The method may further include generating another microwave signal, splitting the other microwave signal into another plurality of signals directed to another plurality of single loop antennas to produce a linear π field at a desired orientation relative to the σ⁺ field, and applying the linear π field, together with the circularly-polarized σ⁺ field, to the sample of molecules to suppress collisional losses in the sample of molecules so as to cause evaporative cooling of the sample of molecules that produces Bose-Einstein condensate of at least some molecules in the sample of molecules.

The method may further include applying the circularly-polarized σ⁺ field to a bosonic gas sample comprising strongly dipolar NaCs molecules to achieve low inelastic loss rates for the bosonic gas sample.

Splitting the microwave signal into the plurality of signals directed to the plurality of single loop antennas can include splitting the microwave signal into four signals directed to four elliptical-shaped single loop antennas arranged in a cloverleaf-shaped configuration that includes a first pair of opposing single loop antennas whose semi-major axes are parallel to each other, and a second pair of opposing single loop antennas whose semi-major axes are parallel to each other.
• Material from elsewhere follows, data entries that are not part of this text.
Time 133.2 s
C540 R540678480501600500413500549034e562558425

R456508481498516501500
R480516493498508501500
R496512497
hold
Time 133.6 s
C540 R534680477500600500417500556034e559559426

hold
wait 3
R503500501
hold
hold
The semi-major axes of the first pair of single loop antennas can be oriented substantially perpendicularly to the semi-major axes of the second pair of single loop antennas.
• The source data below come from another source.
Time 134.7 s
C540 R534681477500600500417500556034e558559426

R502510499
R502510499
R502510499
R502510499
Other features and advantages of the invention are apparent from the following description, and from the claims.

BRIEF DESCRIPTION OF THE DRAWINGS

These and other aspects will now be described in detail with reference to the following drawings.

FIG. 1A is a diagram of a single loop antenna.
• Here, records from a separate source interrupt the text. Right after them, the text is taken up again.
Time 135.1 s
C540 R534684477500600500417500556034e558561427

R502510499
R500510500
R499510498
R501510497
FIG. 1B is a diagram of a cloverleaf-shaped arrangement of a four loop antenna array.

FIG. 1C includes diagrams illustrating different operational modes/configuration of example arrays.

FIG. 1D is a block diagram of a microwave chain to power and control the antenna array(s) of FIGS. 1B-C.

FIG. 2A includes diagrams showing the geometry and relative field strength of a loop antenna array and a helical antenna, that were used in simulations investigating characteristics of a loop antenna array.

FIG. 2B includes a graph showing the amplitude of the total electric field along the axial direction z measured from the top of a loop antenna array and a helical antenna.

FIG. 2C includes a graph showing the radial amplitude profile for the antenna designs of FIGS. 2A-B.

FIG. 2D is a plot showing the calculated directivity for both antenna implementations, with the axial z-direction corresponding to 90°.

FIG. 3A is a schematic diagram of an experimental set up for investigating ultracold NaCs ground state molecules.

FIG. 3B is a graph illustrating fast Rabi oscillations on the σ⁺ transition.

FIG. 3C includes graphs showing Rabi Oscillation at different microwave field polarizations.

FIG. 4A includes a diagram showing microwave shielding of NaCs molecules.

FIG. 4B is a diagram showing the rotational levels of NaCs at 864 G.

FIG. 4C includes a graph plotting the energy splitting between the dressed states (e.g., |+ and |−) as a function of Rabi frequency.

FIG. 4D is a graph showing the effective dipole moment, d_eff, as a function of Δ/Ω.

FIG. 4E includes a graph with potential energy curves of a pair of microwave-dressed molecules approaching in the s-wave channel.

FIG. 5 includes graphs showing lifetime data of unshielded and shielded molecules.

FIG. 6 includes diagrams illustrating evaporative cooling of NaCs molecules from a thermal cloud to a Bose-Einstein-Condensate (BEC).

FIG. 7 includes block diagrams depicting microwave field generating chains for a circularly polarized (σ⁺) and a linearly polarized (π) microwave fields.

FIG. 8 is a flowchart of a procedure for generating and applying microwave fields with desired characteristics.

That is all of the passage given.